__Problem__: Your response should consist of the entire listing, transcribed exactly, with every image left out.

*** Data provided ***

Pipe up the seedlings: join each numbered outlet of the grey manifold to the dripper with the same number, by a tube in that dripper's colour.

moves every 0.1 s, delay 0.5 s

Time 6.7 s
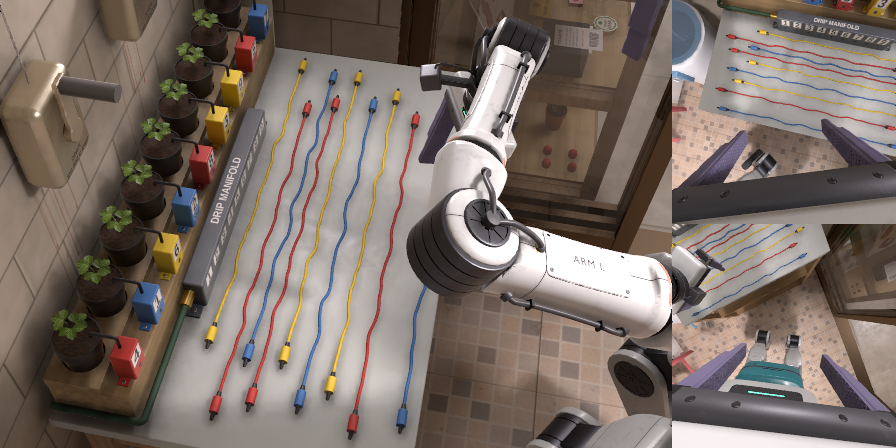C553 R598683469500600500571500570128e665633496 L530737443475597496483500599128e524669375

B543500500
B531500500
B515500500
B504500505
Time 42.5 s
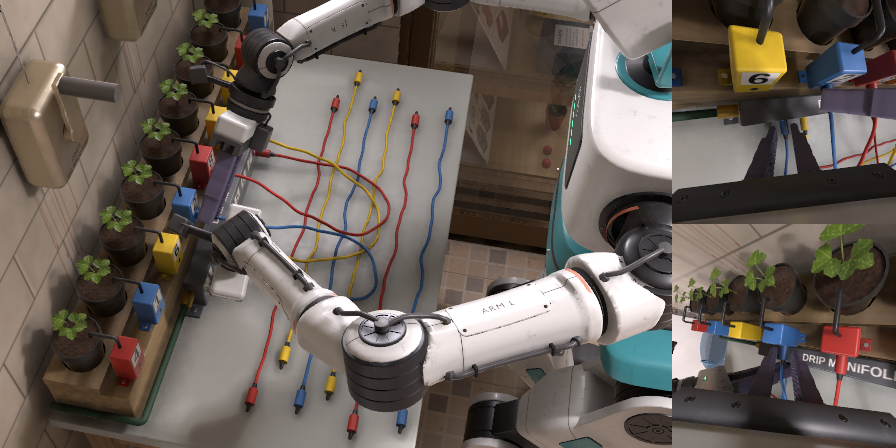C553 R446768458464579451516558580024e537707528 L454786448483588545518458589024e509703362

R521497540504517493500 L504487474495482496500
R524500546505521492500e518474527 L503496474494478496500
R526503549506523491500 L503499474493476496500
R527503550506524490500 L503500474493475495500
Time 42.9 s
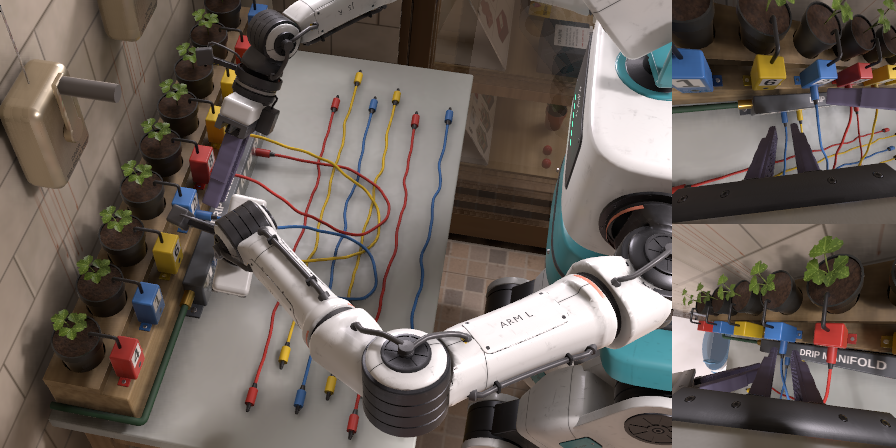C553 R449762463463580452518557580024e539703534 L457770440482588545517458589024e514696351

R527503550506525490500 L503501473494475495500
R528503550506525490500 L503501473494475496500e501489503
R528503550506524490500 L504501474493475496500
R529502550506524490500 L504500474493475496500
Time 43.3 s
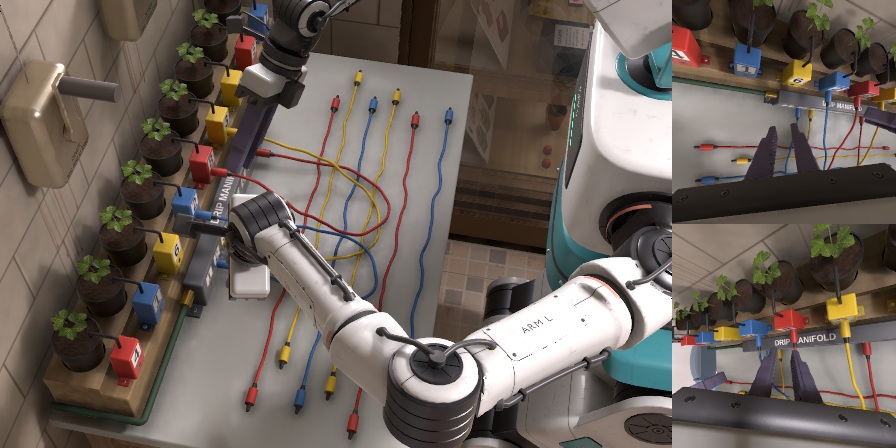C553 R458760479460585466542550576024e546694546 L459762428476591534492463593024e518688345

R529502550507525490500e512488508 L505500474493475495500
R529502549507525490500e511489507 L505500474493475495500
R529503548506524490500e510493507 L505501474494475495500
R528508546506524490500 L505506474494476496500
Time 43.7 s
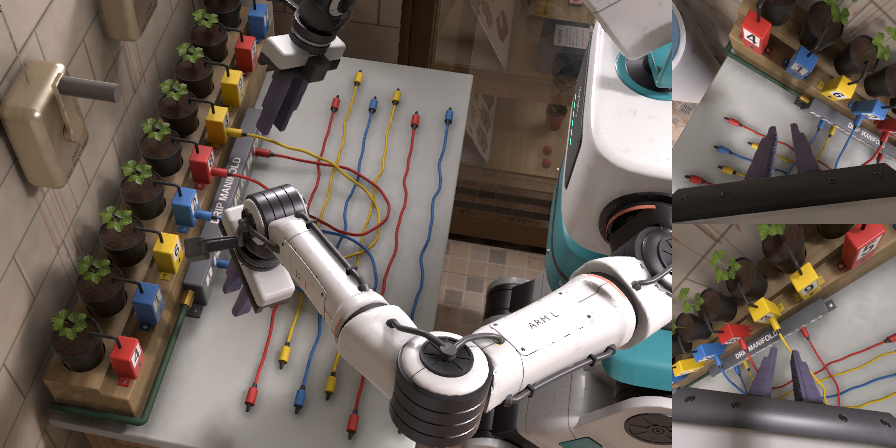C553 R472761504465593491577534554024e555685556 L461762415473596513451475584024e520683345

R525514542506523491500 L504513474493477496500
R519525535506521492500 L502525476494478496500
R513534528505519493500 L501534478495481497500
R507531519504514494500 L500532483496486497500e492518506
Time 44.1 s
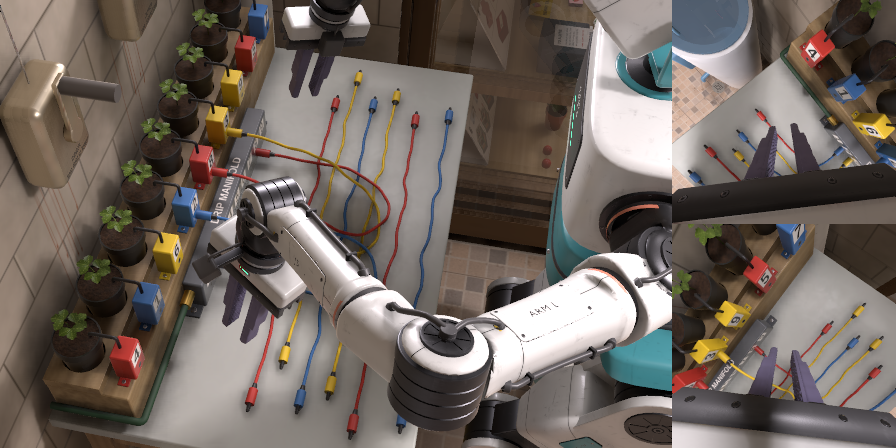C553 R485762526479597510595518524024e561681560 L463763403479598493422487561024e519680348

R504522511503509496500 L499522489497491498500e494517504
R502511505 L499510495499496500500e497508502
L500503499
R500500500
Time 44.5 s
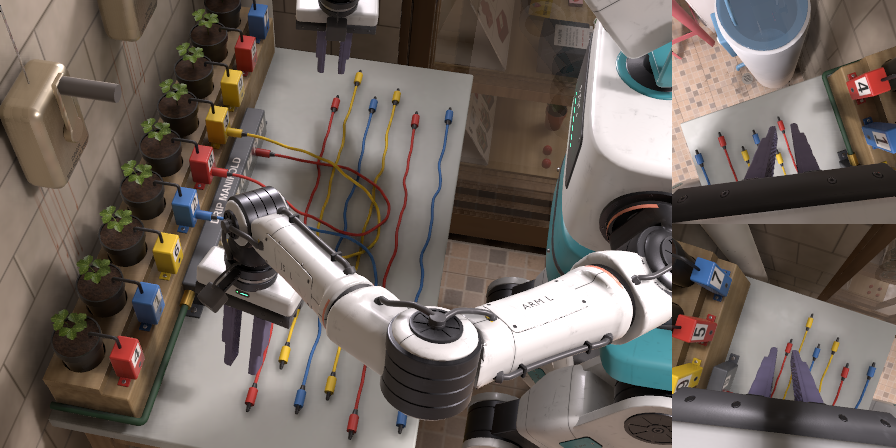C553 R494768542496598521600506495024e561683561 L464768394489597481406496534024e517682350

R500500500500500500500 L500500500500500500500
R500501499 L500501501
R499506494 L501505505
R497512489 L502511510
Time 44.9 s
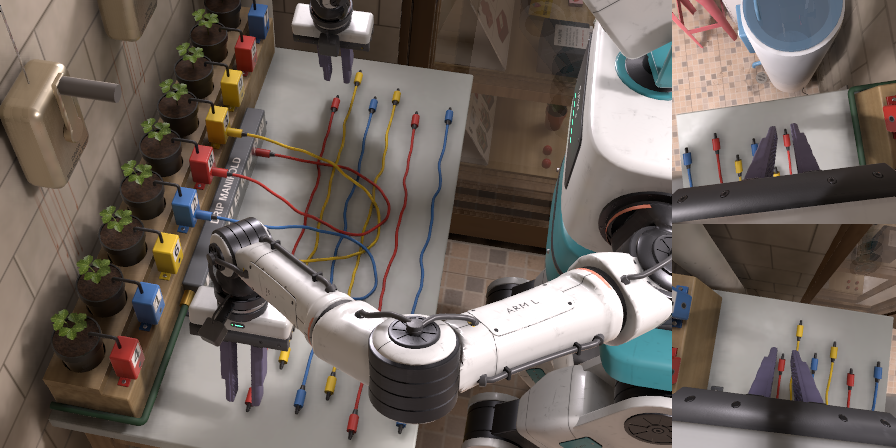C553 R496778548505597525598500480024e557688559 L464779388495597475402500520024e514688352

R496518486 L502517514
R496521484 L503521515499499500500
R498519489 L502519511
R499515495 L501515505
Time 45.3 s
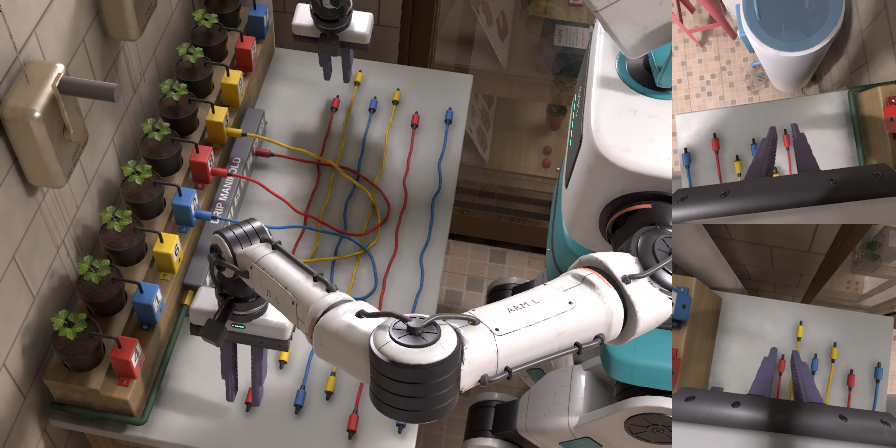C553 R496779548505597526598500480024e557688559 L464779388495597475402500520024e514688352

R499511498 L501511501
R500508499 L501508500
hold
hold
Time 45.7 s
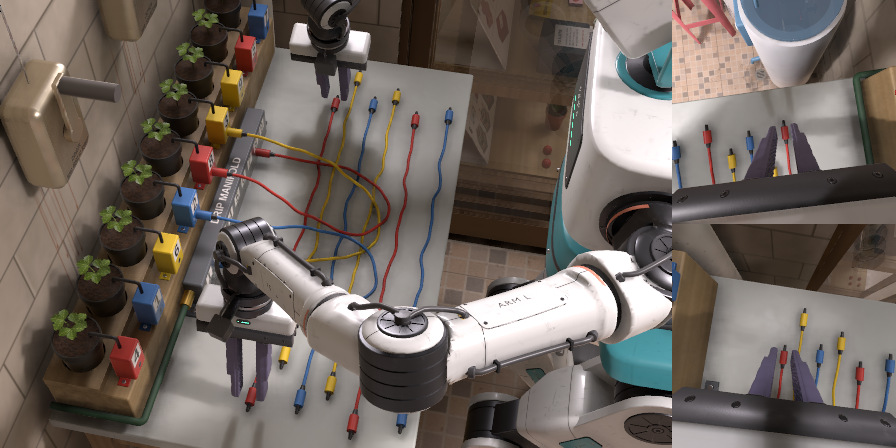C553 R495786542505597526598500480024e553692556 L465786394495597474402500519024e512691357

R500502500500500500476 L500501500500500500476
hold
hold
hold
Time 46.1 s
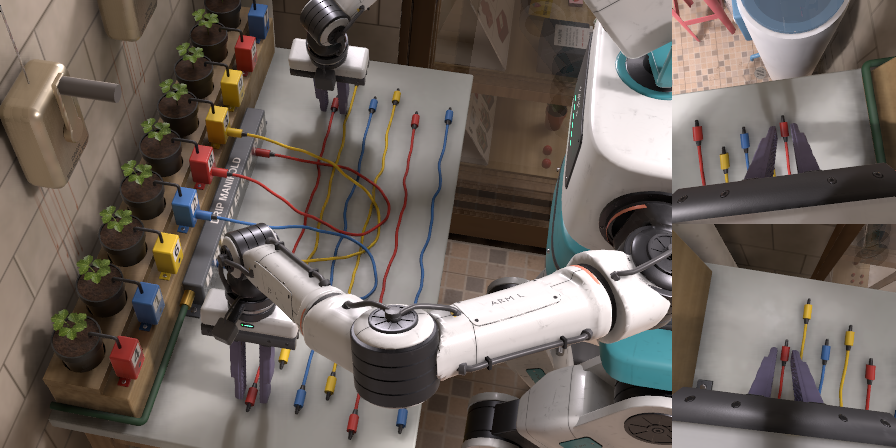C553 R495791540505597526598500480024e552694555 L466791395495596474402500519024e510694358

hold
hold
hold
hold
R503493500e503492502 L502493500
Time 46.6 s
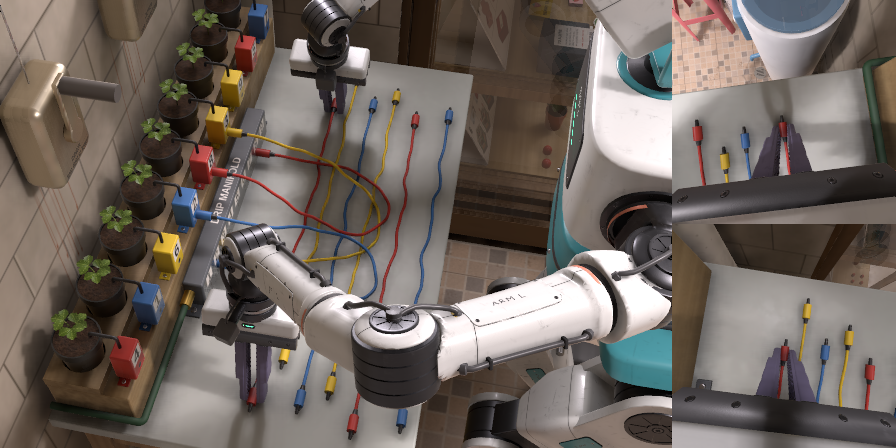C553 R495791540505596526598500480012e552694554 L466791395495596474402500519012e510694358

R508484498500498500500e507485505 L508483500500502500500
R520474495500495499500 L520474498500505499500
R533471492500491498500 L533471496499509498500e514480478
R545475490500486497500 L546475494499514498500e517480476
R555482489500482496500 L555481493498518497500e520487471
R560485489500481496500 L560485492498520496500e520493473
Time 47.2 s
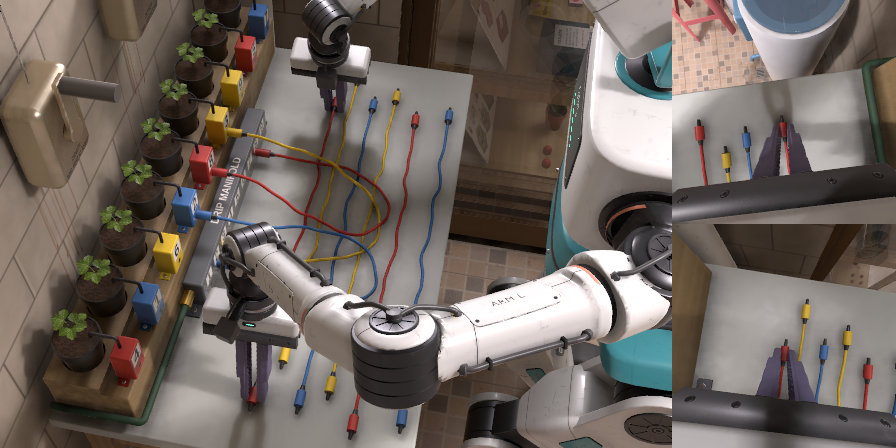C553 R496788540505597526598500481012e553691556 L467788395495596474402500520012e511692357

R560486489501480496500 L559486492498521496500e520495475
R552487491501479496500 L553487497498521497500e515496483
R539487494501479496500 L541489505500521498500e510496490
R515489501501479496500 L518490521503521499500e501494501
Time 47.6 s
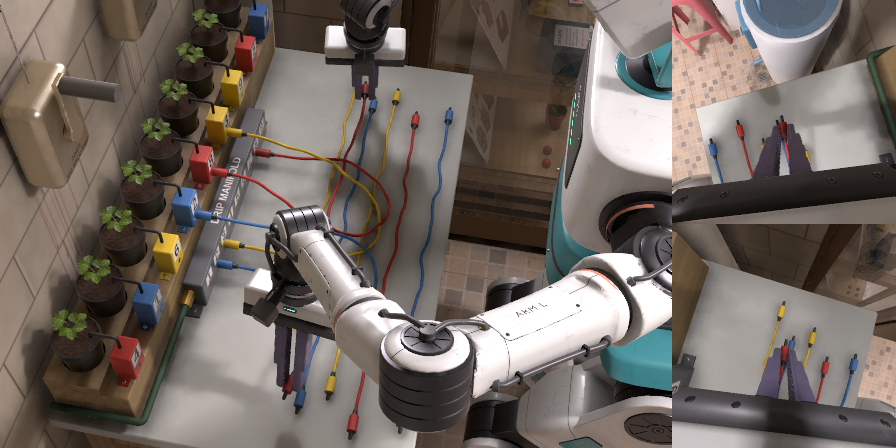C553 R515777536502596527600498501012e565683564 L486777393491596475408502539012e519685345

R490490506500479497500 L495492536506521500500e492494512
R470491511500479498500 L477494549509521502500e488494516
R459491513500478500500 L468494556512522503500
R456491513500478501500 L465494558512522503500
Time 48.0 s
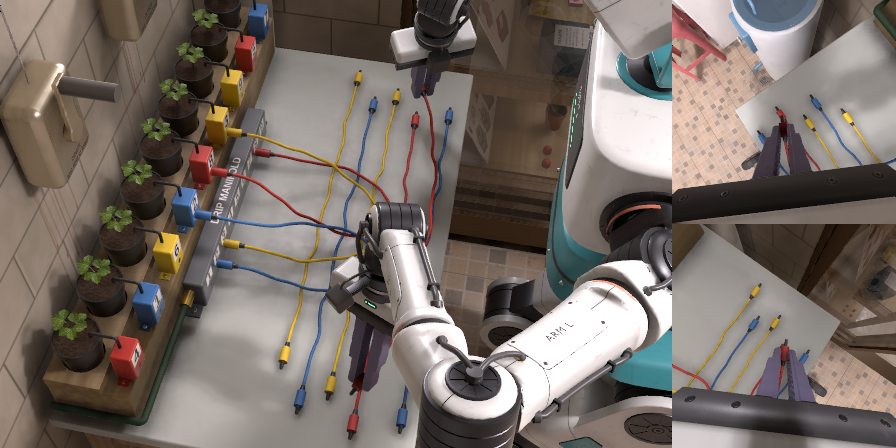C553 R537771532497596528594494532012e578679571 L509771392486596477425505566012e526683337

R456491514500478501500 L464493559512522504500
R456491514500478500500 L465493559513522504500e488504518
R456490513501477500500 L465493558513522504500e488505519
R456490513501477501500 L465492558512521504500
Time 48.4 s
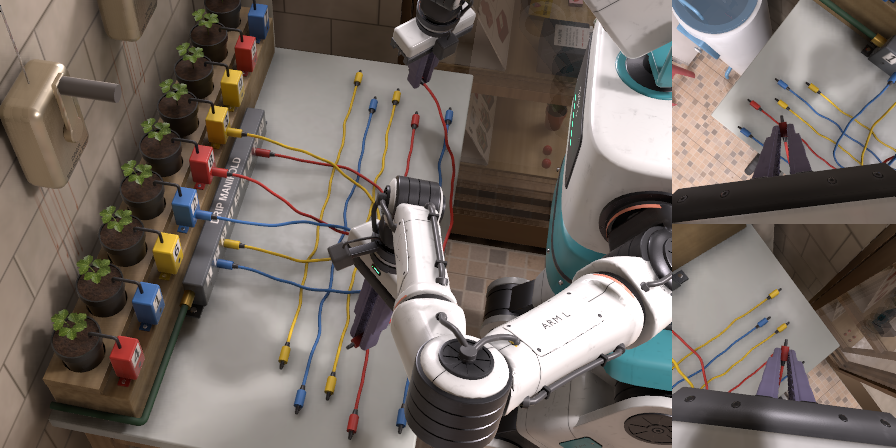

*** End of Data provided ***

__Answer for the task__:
Pipe up the seedlings: join each numbered outlet of the grey manifold to the dripper with the same number, by a tube in that dripper's colour.

moves every 0.1 s, delay 0.5 s

Time 6.7 s
C553 R598683469500600500571500570128e665633496 L530737443475597496483500599128e524669375

B543500500
B531500500
B515500500
B504500505
Time 42.5 s
C553 R446768458464579451516558580024e537707528 L454786448483588545518458589024e509703362

R521497540504517493500 L504487474495482496500
R524500546505521492500e518474527 L503496474494478496500
R526503549506523491500 L503499474493476496500
R527503550506524490500 L503500474493475495500
Time 42.9 s
C553 R449762463463580452518557580024e539703534 L457770440482588545517458589024e514696351

R527503550506525490500 L503501473494475495500
R528503550506525490500 L503501473494475496500e501489503
R528503550506524490500 L504501474493475496500
R529502550506524490500 L504500474493475496500
Time 43.3 s
C553 R458760479460585466542550576024e546694546 L459762428476591534492463593024e518688345

R529502550507525490500e512488508 L505500474493475495500
R529502549507525490500e511489507 L505500474493475495500
R529503548506524490500e510493507 L505501474494475495500
R528508546506524490500 L505506474494476496500
Time 43.7 s
C553 R472761504465593491577534554024e555685556 L461762415473596513451475584024e520683345

R525514542506523491500 L504513474493477496500
R519525535506521492500 L502525476494478496500
R513534528505519493500 L501534478495481497500
R507531519504514494500 L500532483496486497500e492518506
Time 44.1 s
C553 R485762526479597510595518524024e561681560 L463763403479598493422487561024e519680348

R504522511503509496500 L499522489497491498500e494517504
R502511505 L499510495499496500500e497508502
L500503499
R500500500
Time 44.5 s
C553 R494768542496598521600506495024e561683561 L464768394489597481406496534024e517682350

R500500500500500500500 L500500500500500500500
R500501499 L500501501
R499506494 L501505505
R497512489 L502511510
Time 44.9 s
C553 R496778548505597525598500480024e557688559 L464779388495597475402500520024e514688352

R496518486 L502517514
R496521484 L503521515499499500500
R498519489 L502519511
R499515495 L501515505
Time 45.3 s
C553 R496779548505597526598500480024e557688559 L464779388495597475402500520024e514688352

R499511498 L501511501
R500508499 L501508500
hold
hold
Time 45.7 s
C553 R495786542505597526598500480024e553692556 L465786394495597474402500519024e512691357

R500502500500500500476 L500501500500500500476
hold
hold
hold
Time 46.1 s
C553 R495791540505597526598500480024e552694555 L466791395495596474402500519024e510694358

hold
hold
hold
hold
R503493500e503492502 L502493500
Time 46.6 s
C553 R495791540505596526598500480012e552694554 L466791395495596474402500519012e510694358

R508484498500498500500e507485505 L508483500500502500500
R520474495500495499500 L520474498500505499500
R533471492500491498500 L533471496499509498500e514480478
R545475490500486497500 L546475494499514498500e517480476
R555482489500482496500 L555481493498518497500e520487471
R560485489500481496500 L560485492498520496500e520493473
Time 47.2 s
C553 R496788540505597526598500481012e553691556 L467788395495596474402500520012e511692357

R560486489501480496500 L559486492498521496500e520495475
R552487491501479496500 L553487497498521497500e515496483
R539487494501479496500 L541489505500521498500e510496490
R515489501501479496500 L518490521503521499500e501494501
Time 47.6 s
C553 R515777536502596527600498501012e565683564 L486777393491596475408502539012e519685345

R490490506500479497500 L495492536506521500500e492494512
R470491511500479498500 L477494549509521502500e488494516
R459491513500478500500 L468494556512522503500
R456491513500478501500 L465494558512522503500
Time 48.0 s
C553 R537771532497596528594494532012e578679571 L509771392486596477425505566012e526683337

R456491514500478501500 L464493559512522504500
R456491514500478500500 L465493559513522504500e488504518
R456490513501477500500 L465493558513522504500e488505519
R456490513501477501500 L465492558512521504500
Time 48.4 s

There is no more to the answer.